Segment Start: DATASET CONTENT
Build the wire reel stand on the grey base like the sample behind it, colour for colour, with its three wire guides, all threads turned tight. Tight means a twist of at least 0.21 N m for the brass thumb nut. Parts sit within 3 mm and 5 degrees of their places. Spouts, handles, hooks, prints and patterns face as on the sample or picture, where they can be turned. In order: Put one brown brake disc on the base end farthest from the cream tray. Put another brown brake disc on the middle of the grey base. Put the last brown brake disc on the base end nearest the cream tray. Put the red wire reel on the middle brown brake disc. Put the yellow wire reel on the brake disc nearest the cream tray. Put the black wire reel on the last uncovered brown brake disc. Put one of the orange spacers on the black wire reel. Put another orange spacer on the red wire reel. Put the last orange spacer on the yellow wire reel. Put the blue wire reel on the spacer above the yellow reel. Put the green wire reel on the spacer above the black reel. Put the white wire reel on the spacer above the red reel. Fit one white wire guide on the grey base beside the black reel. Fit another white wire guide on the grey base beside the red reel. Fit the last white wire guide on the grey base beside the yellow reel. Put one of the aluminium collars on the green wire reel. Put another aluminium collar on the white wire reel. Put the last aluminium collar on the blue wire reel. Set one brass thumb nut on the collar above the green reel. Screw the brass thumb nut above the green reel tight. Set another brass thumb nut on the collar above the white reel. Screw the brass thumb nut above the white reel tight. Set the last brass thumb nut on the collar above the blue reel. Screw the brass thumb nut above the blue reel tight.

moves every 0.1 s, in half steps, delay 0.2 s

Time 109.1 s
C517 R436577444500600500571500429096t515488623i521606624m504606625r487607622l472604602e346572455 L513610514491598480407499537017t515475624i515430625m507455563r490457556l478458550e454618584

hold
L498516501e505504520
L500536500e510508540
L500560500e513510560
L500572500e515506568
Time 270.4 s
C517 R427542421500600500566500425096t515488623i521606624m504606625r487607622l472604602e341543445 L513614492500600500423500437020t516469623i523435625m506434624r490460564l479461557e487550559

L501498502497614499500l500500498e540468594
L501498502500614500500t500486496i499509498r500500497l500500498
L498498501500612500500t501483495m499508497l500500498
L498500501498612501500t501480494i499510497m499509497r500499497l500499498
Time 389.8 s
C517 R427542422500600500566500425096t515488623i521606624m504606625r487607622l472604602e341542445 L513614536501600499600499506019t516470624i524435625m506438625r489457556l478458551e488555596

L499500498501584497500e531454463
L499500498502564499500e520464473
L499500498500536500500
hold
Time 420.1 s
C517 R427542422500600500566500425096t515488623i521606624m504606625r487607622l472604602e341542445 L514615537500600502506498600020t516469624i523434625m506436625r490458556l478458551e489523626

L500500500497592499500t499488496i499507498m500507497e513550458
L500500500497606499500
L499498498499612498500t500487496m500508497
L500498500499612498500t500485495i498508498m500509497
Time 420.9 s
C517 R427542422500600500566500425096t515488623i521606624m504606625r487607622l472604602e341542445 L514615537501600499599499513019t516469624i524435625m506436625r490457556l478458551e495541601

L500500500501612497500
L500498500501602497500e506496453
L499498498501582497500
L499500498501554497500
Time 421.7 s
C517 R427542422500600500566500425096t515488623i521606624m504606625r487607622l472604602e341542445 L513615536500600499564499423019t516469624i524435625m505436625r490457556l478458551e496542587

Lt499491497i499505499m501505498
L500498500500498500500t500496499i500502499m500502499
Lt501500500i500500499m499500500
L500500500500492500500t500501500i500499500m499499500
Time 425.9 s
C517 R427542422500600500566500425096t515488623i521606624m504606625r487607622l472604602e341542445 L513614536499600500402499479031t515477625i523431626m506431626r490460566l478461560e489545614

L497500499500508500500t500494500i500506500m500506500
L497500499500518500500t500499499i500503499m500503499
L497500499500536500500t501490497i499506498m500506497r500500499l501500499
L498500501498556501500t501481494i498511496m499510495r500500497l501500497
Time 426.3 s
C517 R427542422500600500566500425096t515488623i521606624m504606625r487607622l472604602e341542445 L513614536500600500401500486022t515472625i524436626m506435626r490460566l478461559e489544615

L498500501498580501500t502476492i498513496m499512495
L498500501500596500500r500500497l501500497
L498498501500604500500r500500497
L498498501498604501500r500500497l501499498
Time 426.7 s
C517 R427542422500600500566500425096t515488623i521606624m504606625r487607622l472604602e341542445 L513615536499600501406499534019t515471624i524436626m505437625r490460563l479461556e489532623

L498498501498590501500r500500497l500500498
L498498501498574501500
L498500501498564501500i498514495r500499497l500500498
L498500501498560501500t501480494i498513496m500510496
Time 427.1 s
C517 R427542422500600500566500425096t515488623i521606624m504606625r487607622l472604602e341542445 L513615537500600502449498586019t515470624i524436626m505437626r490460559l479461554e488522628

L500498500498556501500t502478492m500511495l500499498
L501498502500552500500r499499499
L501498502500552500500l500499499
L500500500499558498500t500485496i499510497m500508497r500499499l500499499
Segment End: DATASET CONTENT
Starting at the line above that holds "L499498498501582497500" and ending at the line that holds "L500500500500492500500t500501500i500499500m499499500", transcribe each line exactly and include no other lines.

L499498498501582497500
L499500498501554497500
Time 421.7 s
C517 R427542422500600500566500425096t515488623i521606624m504606625r487607622l472604602e341542445 L513615536500600499564499423019t516469624i524435625m505436625r490457556l478458551e496542587

Lt499491497i499505499m501505498
L500498500500498500500t500496499i500502499m500502499
Lt501500500i500500499m499500500
L500500500500492500500t500501500i500499500m499499500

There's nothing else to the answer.